There are some very good reasons for having really tight tension.
It is so much easier to beat the warp down and cover the warp. The bubble of weft and the tightness of the warp help prevent lice(this happens when the weft won’t cover the warp as you weave. It is a play on words of the French term licier.) Turns are easier to keep from pulling in or being pushed out of place as you make turns. The tapestry is less likely to pooch or create a blister as you beat down or stretch the warp as you beat down. The hand of the fabric is more solid, you can’t but your fingers through the weave structure. When you beat down hard on a warp the is less likely to collapse later-squares stay square. Circles don't be come ovals. etc. etc. -
The excuses range from lack of a good loom or the loom isn’t capable of having or maintaining a really tight tension. There are also those who have never been told how important a tight tension is to in the weaving process. I have seen so many people lately that are trying to weave on picture frames, looms with absolutely no tensioning device and then can’t understand why their tapestry have problems. In my whole career-35 years. I have only seen one or two people that have the actual strength to warp a picture tight enough to get really good results or not destroy the frames they are trying to weave tapestry on. And a handful of people who can actually get a really great tapestry from a picture frame.

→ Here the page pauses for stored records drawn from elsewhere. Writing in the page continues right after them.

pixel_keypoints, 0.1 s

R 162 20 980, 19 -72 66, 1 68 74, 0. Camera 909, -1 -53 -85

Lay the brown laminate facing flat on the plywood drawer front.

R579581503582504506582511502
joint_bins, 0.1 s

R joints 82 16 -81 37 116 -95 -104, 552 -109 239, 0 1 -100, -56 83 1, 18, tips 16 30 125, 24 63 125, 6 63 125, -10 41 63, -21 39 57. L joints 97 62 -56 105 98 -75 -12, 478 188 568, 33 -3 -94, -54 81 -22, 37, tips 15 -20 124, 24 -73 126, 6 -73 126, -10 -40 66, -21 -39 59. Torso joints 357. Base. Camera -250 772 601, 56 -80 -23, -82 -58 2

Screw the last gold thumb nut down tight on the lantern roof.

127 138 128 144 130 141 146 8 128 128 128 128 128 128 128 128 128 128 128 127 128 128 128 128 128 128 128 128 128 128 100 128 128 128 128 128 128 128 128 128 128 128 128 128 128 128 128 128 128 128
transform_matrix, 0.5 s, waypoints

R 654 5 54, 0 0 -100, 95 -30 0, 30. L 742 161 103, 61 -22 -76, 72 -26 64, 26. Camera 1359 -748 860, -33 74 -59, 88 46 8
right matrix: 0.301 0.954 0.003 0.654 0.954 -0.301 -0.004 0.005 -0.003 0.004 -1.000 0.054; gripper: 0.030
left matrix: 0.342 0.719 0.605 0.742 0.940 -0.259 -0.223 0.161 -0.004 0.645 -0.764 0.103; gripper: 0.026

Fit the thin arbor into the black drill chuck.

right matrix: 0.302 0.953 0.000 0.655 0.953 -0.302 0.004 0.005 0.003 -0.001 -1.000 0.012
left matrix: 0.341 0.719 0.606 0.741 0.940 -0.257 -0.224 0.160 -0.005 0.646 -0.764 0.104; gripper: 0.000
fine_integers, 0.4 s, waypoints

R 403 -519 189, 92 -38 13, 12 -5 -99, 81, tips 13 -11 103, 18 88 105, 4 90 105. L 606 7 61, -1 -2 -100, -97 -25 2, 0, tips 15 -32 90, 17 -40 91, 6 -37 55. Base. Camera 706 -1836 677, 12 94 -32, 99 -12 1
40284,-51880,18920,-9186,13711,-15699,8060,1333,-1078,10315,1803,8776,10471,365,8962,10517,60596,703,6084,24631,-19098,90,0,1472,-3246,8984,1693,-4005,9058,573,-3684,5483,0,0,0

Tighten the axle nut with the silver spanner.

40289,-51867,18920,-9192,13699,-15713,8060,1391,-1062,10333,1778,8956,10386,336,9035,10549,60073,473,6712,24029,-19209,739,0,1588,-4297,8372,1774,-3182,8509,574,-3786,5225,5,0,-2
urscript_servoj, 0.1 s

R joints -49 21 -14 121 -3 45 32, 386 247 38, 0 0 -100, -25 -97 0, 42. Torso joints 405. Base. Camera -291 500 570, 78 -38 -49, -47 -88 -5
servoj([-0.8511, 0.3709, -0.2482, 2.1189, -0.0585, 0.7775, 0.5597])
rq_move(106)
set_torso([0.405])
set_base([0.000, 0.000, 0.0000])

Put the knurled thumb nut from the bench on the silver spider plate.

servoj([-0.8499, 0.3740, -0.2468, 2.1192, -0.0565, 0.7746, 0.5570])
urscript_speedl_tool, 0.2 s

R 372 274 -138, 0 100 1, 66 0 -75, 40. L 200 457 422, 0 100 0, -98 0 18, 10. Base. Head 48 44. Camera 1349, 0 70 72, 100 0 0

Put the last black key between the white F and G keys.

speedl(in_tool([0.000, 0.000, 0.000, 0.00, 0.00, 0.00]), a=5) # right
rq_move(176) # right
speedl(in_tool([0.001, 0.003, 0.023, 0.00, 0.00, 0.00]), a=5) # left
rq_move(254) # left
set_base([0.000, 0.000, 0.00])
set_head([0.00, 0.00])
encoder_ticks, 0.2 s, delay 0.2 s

Looms that are too wide can become too wimpy if the bars are not the proper size in relationship to the size of the loom width and metal fatigue sets in.
Or, they are trying to use a jack loom and trying to get a good shed. It is extremely difficult to get a tight enough warp on a loom with a jack type mechanism. And, yes, there are exceptions to every rule, but why fight the battle that most likely is lost before one begins.
How tight is tight enuff! Warp should be tight enough that it sounds like a harp or a guitar when you drag your fingertips across the warps at a right angle. Warps also should not be able to be displaced when you do this. If you are using a warping method such as circular or figure 8, over tighten the warp, leave it be for over night, come back and loosen the warp down to where it is the right tension-still tight enough to sound or thrum like a a musical instrument... In most cases it will even the warp tension across the whole width of the web of warp. Both loom pictures of looms –galvanized and copper loom are from the Copyrighted book So Warped that I co-wrote with Pat Spark.
There are some really inexpensive solutions- such as building a copper frame loom with a large screw with large wing nuts or nuts that tension. There are directions in several of my books for building copper looms. Archie Brennan also has a web site that has plans for one of these looms and so does the ATA web site with great diagrams. Parts can be bought very inexpensively at Habitat Re-Stores. If it’s a technical problem with cutting often times large box building supply places will have pipe in stock cut to smaller dimensions in stock or will cut it for you.
Another solution is to build a pipe loom with galvanized pipe. Where everything can basically be screwed together. A little more expensive, but doable compared to the cost of many large tapestry looms.
Both of these looms cost in their small sizes are under 20-30 dollars for parts-sometimes less. The big frame loom made of galvanized pipe was less then 100 dollars. I worked on a larger version for years and wove 8 pieces for my master’s thesis on a loom like this sitting on the floor.
OKAY-that’s enough from now. I am off to weave. YEH!!!!!
Photo taken just barely South of the Sea Lions cave, on the Oregon coast Xmas 2012.